Linear/Order Preserving Clustering in Python

I want to group numbers in a list, based on how 'large' the numbers are in comparison of their neighbors, but I want to do it continuously and via clustering if possible. To clarify, let me give you an example:
Suppose you have the list
lst = [10, 11.1, 30.4, 30.0, 32.9, 4.5, 7.2]
then, if we have 3 groups, it's obvious how to cluster. Running the k-means algorithm from sklearn (see code) confirms this. But, when the numbers in the list aren't that 'convenient', I run into trouble. Suppose you have the list:
lst = [10, 11.1, 30.4, 30.0, 32.9, 6.2, 31.2, 29.8, 12.3, 10.5]
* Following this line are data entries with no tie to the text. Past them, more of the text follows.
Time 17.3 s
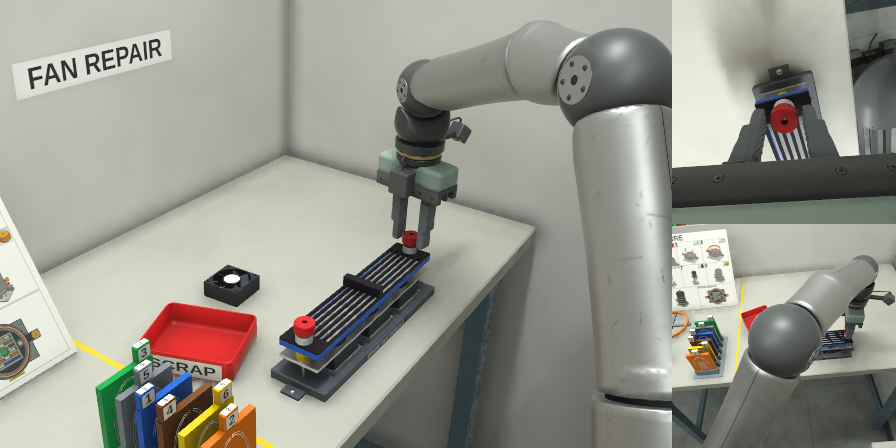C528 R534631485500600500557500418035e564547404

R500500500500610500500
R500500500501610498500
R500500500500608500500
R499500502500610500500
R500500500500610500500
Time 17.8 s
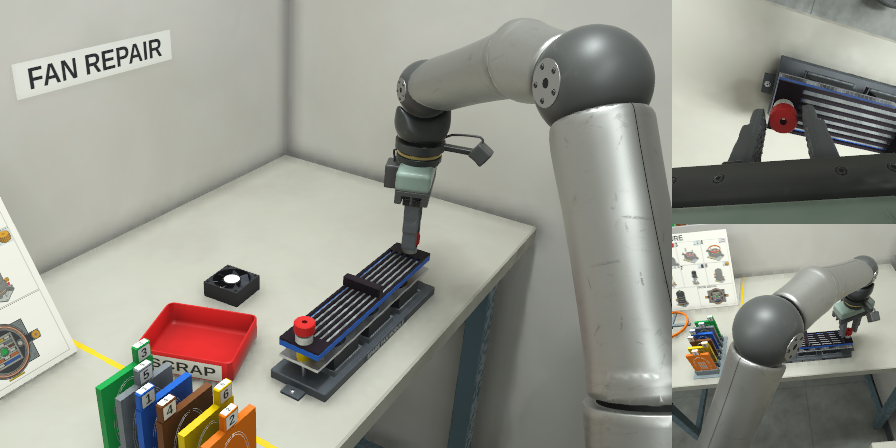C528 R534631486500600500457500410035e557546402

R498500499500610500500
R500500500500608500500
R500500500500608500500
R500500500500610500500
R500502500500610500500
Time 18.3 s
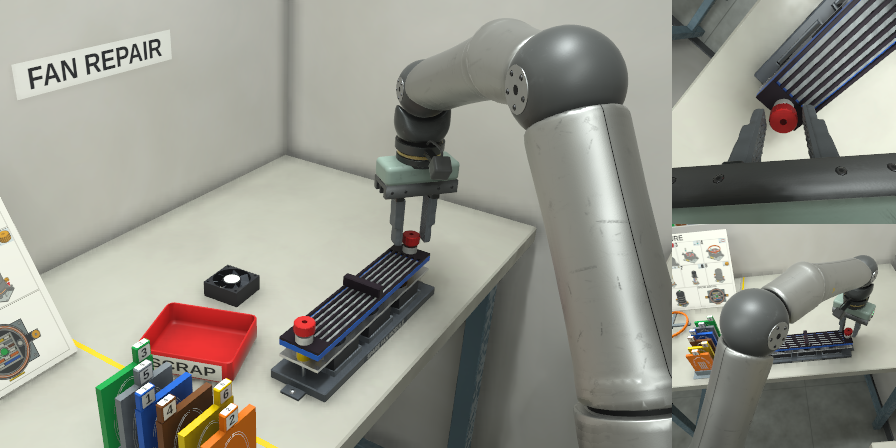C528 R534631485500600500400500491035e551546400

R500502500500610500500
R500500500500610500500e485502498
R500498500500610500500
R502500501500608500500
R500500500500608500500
My problem now is two-fold:
I want some sort of 'order-preserving, linear' clustering, which takes the order of the data into account. For the list above, the clustering algorithm should give me a desired output of the form
lst = [0,0,1,1,1,1,1,1,2,2]
If you look at this output above, you also see that I want the value 6.2 to be clustered in the second cluster, i.e. I want the cluster algorithm to see it as an outlier, not as an entirely new cluster.
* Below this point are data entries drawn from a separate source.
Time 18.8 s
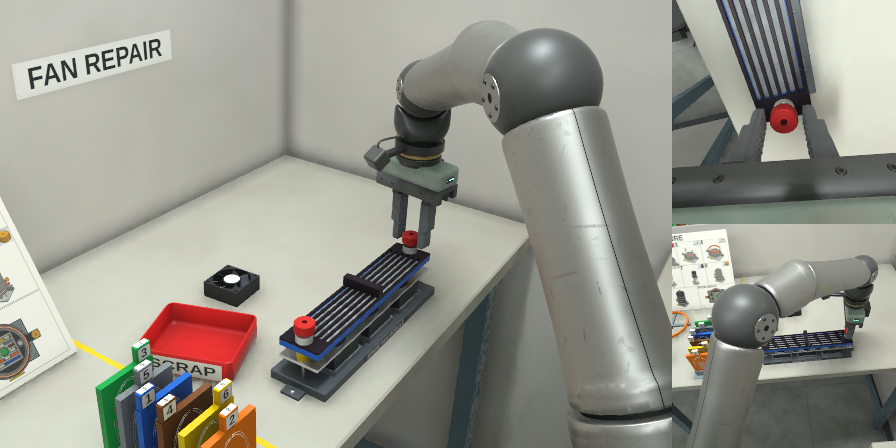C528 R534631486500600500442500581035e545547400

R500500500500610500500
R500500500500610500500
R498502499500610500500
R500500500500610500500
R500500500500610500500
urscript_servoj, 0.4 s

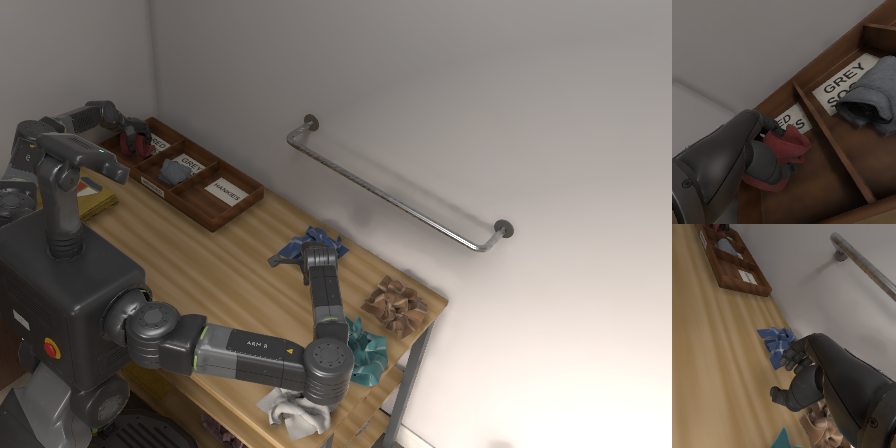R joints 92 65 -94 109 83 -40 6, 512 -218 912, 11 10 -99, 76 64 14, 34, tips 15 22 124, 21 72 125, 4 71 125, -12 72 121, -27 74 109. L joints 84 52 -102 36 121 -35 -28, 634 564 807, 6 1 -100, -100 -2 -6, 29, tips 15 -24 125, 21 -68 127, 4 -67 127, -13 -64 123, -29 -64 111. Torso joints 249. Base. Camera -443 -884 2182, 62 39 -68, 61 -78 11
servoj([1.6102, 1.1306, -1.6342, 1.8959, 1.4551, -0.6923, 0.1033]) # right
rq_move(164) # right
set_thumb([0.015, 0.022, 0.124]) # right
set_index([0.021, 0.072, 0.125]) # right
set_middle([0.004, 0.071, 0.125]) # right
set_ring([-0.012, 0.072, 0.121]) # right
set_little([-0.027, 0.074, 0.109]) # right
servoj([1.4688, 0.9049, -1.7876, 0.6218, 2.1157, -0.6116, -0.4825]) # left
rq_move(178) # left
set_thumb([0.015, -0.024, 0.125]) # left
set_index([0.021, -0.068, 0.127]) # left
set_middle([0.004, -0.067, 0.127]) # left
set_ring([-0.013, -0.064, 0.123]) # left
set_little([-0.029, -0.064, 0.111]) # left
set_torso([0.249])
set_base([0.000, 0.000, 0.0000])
EDIT For clarification, I want to be able to specify the amount of clusters in the linear clustering process, i.e. the 'end total' of clusters.
Code:
import numpy as np
from sklearn.cluster import KMeans
lst = [10, 11.1, 30.4, 30.0, 32.9, 4.5, 7.2]
km = KMeans(3,).fit(np.array(lst).reshape(-1,1))
print(km.labels_)
# [0 0 1 1 1 2 2]: OK output
lst = [10, 11.1, 30.4, 30.0, 32.9, 6.2, 31.2, 29.8, 12.3, 10.5]
km = KMeans(3,).fit(np.array(lst).reshape(-1,1))
print(km.labels_)
# [0 0 1 1 1 2 1 1 0 0]. Desired output: [0 0 1 1 1 1 1 1 2 2]
As mentioned, i think a straightforward(ish) way to get the desired results is to just use a normal K-means clustering, and then modify the generated output as desired.
Explanation: The idea is to get the K-means outputs, and then iterate through them: keeping track of previous item's cluster group, and current cluster group, and controlling new clusters created on conditions. Explanations in code.
import numpy as np
from sklearn.cluster import KMeans
lst = [10, 11.1, 30.4, 30.0, 32.9, 4.5, 7.2]
km = KMeans(3,).fit(np.array(lst).reshape(-1,1))
print(km.labels_)
# [0 0 1 1 1 2 2]: OK output
lst = [10, 11.1, 30.4, 30.0, 32.9, 6.2, 31.2, 29.8, 12.3, 10.5]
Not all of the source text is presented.